SimpleXml and PHP Allowed Memory Size Exchausted Fatal Error

Today, Daniel and me had one of the better PHP bugs of our career so far. For a current project, Daniel tried to import 150MB of XML data into MySQL using FLOW3's Doctrine persistence layer. Trying to import 1000 records from XML showed a nice PHP Allowed Memory Size Exhausted Fatal Error. Perhaps we should say, that PHP's memory limit was set to 1GB!

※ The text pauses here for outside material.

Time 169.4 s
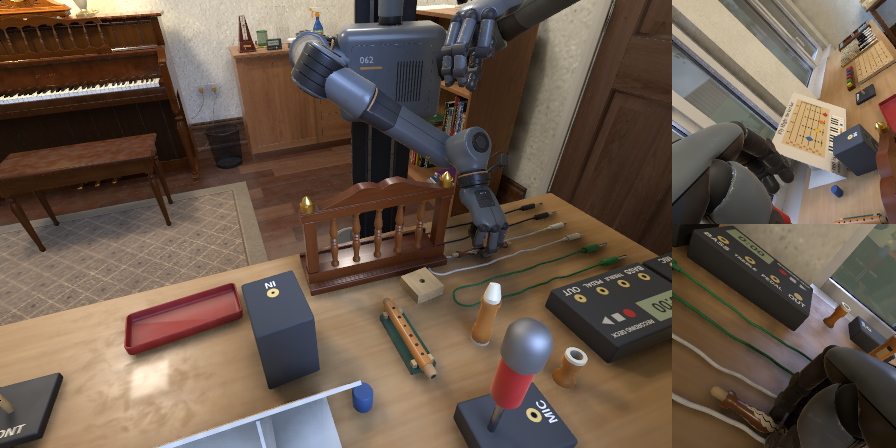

Since the importer mainly consists of SimpleXML objects and Doctrine persistence, Daniel tried to figure out, which part of the two tries to allocate more memory than allowed. So he only used a few XML records (like 100) and imported them 10 times (which results in the same amount of Doctrine objects). Since this worked fine, Daniel assumed that there must be a problem with SimpleXML.

We now accumulated the memory used for all the SimpleXML object calls via memory_get_usage() and did the same for all the Doctrine methods. To our surprise, SimpleXML seemed to produce only 6MB of memory usage, Doctrine around 5MB which makes 11MB altogether.

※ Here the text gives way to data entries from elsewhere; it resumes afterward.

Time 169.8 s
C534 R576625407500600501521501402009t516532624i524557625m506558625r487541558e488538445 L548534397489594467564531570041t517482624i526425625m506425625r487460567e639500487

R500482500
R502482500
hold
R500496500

But even if the overall memory usage did not exceed 50MB, after importing 430 records, PHP crashed repeatedly.

After thinking about it for a while we tried to figure out which processes could occur that happen only after a certain amount of time and not after each iteration. We thought about some Doctrine background processes, but that would not explain why the behavior did not occur if there were only 100 XML records imported 10 times (which actually makes the same amount of Doctrine objects and operations).

It took us quite a while to think about Garbage Collection. So we thought that the Garbage Collector of PHP somehow would not be called and thus to much memory would be exhausted. Our next step was calling the GC manually after each iteration. To our surprise this lead to a Fatal error with exhausted memory only after one iteration.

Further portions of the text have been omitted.